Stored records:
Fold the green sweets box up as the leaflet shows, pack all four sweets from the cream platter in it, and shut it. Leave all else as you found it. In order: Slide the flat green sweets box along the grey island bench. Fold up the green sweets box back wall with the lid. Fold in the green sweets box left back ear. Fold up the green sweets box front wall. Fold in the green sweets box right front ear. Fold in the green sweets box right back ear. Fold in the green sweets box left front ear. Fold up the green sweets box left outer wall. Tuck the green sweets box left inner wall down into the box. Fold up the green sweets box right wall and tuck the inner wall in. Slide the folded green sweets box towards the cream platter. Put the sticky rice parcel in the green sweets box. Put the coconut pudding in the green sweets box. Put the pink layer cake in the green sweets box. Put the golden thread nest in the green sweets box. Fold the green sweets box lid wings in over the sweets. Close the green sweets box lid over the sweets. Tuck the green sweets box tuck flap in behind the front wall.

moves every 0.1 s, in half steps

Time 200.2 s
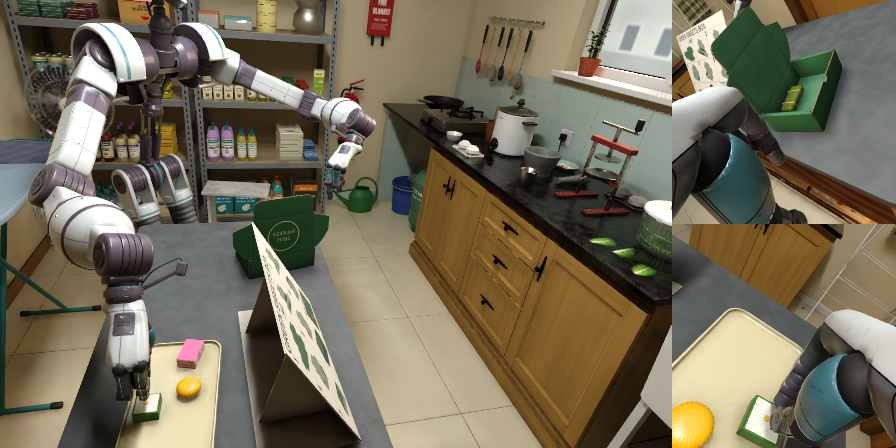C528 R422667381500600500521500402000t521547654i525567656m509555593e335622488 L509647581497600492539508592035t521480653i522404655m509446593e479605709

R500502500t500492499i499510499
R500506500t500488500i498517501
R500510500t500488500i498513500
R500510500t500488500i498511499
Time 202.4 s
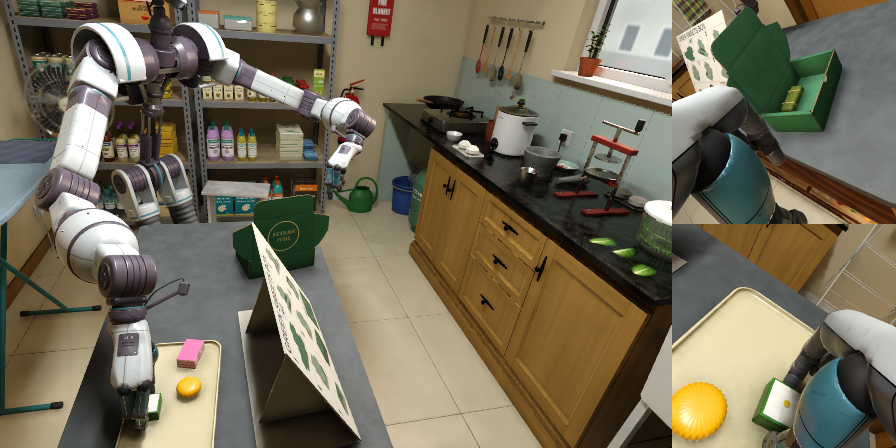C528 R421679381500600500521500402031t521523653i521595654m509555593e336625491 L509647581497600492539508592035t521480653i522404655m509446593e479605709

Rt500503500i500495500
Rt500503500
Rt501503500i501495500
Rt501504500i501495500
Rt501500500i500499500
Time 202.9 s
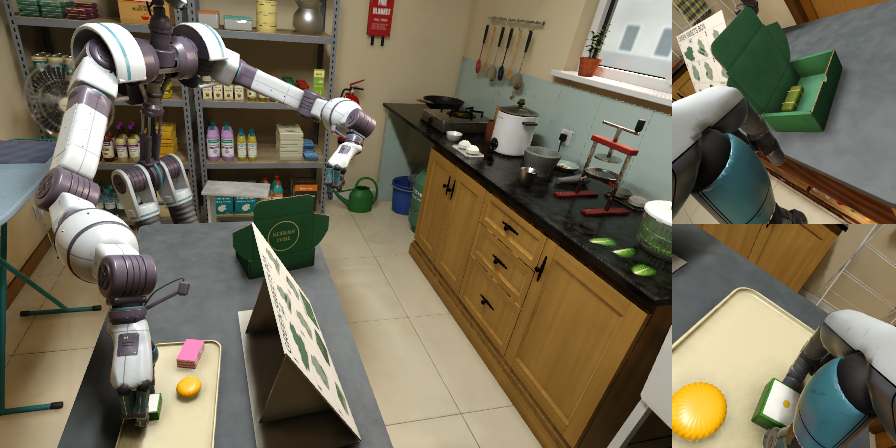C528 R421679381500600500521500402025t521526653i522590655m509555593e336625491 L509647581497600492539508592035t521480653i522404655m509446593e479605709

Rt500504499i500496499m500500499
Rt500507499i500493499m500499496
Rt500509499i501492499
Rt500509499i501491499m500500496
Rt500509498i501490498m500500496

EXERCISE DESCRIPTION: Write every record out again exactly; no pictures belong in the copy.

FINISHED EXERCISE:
Fold the green sweets box up as the leaflet shows, pack all four sweets from the cream platter in it, and shut it. Leave all else as you found it. In order: Slide the flat green sweets box along the grey island bench. Fold up the green sweets box back wall with the lid. Fold in the green sweets box left back ear. Fold up the green sweets box front wall. Fold in the green sweets box right front ear. Fold in the green sweets box right back ear. Fold in the green sweets box left front ear. Fold up the green sweets box left outer wall. Tuck the green sweets box left inner wall down into the box. Fold up the green sweets box right wall and tuck the inner wall in. Slide the folded green sweets box towards the cream platter. Put the sticky rice parcel in the green sweets box. Put the coconut pudding in the green sweets box. Put the pink layer cake in the green sweets box. Put the golden thread nest in the green sweets box. Fold the green sweets box lid wings in over the sweets. Close the green sweets box lid over the sweets. Tuck the green sweets box tuck flap in behind the front wall.

moves every 0.1 s, in half steps

Time 200.2 s
C528 R422667381500600500521500402000t521547654i525567656m509555593e335622488 L509647581497600492539508592035t521480653i522404655m509446593e479605709

R500502500t500492499i499510499
R500506500t500488500i498517501
R500510500t500488500i498513500
R500510500t500488500i498511499
Time 202.4 s
C528 R421679381500600500521500402031t521523653i521595654m509555593e336625491 L509647581497600492539508592035t521480653i522404655m509446593e479605709

Rt500503500i500495500
Rt500503500
Rt501503500i501495500
Rt501504500i501495500
Rt501500500i500499500
Time 202.9 s
C528 R421679381500600500521500402025t521526653i522590655m509555593e336625491 L509647581497600492539508592035t521480653i522404655m509446593e479605709

Rt500504499i500496499m500500499
Rt500507499i500493499m500499496
Rt500509499i501492499
Rt500509499i501491499m500500496
Rt500509498i501490498m500500496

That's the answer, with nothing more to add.